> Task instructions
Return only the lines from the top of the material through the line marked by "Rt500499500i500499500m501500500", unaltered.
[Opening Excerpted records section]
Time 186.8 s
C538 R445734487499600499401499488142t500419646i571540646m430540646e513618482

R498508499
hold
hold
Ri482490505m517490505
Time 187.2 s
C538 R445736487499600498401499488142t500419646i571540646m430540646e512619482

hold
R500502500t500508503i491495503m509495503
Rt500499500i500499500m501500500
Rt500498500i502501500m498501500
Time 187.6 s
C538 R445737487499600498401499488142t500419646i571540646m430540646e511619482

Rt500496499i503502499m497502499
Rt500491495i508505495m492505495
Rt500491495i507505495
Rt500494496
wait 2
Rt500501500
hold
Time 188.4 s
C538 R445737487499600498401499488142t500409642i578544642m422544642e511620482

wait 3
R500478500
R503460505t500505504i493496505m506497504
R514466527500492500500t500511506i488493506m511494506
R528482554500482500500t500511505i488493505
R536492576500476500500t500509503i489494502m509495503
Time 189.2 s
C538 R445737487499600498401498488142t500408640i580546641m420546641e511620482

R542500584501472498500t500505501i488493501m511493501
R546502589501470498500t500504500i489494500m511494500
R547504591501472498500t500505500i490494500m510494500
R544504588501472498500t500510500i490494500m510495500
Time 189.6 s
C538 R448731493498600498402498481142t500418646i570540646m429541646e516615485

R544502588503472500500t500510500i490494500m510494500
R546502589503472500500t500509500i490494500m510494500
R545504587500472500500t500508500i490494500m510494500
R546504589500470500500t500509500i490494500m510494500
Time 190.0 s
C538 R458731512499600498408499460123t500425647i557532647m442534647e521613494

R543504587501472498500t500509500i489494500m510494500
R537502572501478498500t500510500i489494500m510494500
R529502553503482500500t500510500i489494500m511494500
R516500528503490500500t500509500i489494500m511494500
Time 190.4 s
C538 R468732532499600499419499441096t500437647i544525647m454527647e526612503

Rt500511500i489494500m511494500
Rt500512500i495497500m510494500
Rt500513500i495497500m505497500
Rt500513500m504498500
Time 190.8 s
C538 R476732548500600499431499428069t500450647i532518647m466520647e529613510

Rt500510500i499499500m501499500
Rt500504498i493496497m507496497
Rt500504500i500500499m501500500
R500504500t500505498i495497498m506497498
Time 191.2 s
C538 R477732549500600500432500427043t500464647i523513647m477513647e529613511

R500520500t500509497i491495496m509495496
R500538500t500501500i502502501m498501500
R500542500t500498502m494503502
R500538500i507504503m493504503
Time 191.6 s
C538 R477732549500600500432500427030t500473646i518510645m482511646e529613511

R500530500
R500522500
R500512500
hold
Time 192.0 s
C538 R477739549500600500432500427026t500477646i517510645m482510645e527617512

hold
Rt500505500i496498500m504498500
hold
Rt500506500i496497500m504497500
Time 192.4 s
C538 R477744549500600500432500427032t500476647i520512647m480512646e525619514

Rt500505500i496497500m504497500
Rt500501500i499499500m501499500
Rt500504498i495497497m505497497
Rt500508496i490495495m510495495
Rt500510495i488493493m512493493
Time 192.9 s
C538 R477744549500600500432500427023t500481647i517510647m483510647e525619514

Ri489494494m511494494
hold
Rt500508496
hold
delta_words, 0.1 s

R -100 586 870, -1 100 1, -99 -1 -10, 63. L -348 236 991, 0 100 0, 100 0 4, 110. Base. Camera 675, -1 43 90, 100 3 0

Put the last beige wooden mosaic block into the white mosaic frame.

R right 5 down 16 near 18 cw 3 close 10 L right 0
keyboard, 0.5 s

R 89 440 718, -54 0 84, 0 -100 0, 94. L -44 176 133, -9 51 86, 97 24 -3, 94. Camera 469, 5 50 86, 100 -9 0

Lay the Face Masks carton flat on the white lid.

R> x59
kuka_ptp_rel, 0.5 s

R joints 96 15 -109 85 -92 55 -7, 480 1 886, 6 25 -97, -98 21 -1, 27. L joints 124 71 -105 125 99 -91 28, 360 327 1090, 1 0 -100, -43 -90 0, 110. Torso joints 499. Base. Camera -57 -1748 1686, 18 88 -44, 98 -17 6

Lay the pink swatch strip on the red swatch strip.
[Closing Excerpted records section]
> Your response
Time 186.8 s
C538 R445734487499600499401499488142t500419646i571540646m430540646e513618482

R498508499
hold
hold
Ri482490505m517490505
Time 187.2 s
C538 R445736487499600498401499488142t500419646i571540646m430540646e512619482

hold
R500502500t500508503i491495503m509495503
Rt500499500i500499500m501500500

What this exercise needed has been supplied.